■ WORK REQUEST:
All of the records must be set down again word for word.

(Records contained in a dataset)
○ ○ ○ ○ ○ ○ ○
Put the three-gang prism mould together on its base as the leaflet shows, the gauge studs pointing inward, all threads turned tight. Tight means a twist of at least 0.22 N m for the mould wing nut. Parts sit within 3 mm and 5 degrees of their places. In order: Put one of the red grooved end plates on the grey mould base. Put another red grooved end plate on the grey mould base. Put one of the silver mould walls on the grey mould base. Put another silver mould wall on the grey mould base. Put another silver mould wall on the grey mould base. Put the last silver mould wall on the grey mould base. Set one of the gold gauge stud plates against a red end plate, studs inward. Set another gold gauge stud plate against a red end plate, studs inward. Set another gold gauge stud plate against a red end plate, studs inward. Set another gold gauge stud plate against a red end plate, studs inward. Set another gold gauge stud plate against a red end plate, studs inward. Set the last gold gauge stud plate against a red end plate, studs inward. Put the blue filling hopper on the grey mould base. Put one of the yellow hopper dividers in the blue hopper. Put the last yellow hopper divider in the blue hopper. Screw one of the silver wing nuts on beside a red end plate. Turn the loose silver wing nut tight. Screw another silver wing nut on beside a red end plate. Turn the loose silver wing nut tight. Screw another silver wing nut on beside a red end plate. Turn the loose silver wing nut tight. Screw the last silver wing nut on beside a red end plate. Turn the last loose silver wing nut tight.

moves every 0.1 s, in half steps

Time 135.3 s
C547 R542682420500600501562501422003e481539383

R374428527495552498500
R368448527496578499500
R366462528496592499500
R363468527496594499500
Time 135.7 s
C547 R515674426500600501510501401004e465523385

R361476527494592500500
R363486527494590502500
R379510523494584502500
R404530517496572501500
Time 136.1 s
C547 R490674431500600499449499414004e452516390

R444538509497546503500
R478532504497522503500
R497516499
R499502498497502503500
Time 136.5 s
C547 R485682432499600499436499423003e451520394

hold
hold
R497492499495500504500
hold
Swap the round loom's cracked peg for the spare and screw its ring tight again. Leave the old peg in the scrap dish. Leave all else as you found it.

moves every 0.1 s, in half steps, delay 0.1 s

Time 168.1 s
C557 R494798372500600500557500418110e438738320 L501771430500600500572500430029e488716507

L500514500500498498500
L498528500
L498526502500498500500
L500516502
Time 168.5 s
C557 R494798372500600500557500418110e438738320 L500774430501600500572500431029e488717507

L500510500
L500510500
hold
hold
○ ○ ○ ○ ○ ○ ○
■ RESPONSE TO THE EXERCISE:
Put the three-gang prism mould together on its base as the leaflet shows, the gauge studs pointing inward, all threads turned tight. Tight means a twist of at least 0.22 N m for the mould wing nut. Parts sit within 3 mm and 5 degrees of their places. In order: Put one of the red grooved end plates on the grey mould base. Put another red grooved end plate on the grey mould base. Put one of the silver mould walls on the grey mould base. Put another silver mould wall on the grey mould base. Put another silver mould wall on the grey mould base. Put the last silver mould wall on the grey mould base. Set one of the gold gauge stud plates against a red end plate, studs inward. Set another gold gauge stud plate against a red end plate, studs inward. Set another gold gauge stud plate against a red end plate, studs inward. Set another gold gauge stud plate against a red end plate, studs inward. Set another gold gauge stud plate against a red end plate, studs inward. Set the last gold gauge stud plate against a red end plate, studs inward. Put the blue filling hopper on the grey mould base. Put one of the yellow hopper dividers in the blue hopper. Put the last yellow hopper divider in the blue hopper. Screw one of the silver wing nuts on beside a red end plate. Turn the loose silver wing nut tight. Screw another silver wing nut on beside a red end plate. Turn the loose silver wing nut tight. Screw another silver wing nut on beside a red end plate. Turn the loose silver wing nut tight. Screw the last silver wing nut on beside a red end plate. Turn the last loose silver wing nut tight.

moves every 0.1 s, in half steps

Time 135.3 s
C547 R542682420500600501562501422003e481539383

R374428527495552498500
R368448527496578499500
R366462528496592499500
R363468527496594499500
Time 135.7 s
C547 R515674426500600501510501401004e465523385

R361476527494592500500
R363486527494590502500
R379510523494584502500
R404530517496572501500
Time 136.1 s
C547 R490674431500600499449499414004e452516390

R444538509497546503500
R478532504497522503500
R497516499
R499502498497502503500
Time 136.5 s
C547 R485682432499600499436499423003e451520394

hold
hold
R497492499495500504500
hold
Swap the round loom's cracked peg for the spare and screw its ring tight again. Leave the old peg in the scrap dish. Leave all else as you found it.

moves every 0.1 s, in half steps, delay 0.1 s

Time 168.1 s
C557 R494798372500600500557500418110e438738320 L501771430500600500572500430029e488716507

L500514500500498498500
L498528500
L498526502500498500500
L500516502
Time 168.5 s
C557 R494798372500600500557500418110e438738320 L500774430501600500572500431029e488717507

L500510500
L500510500
hold
hold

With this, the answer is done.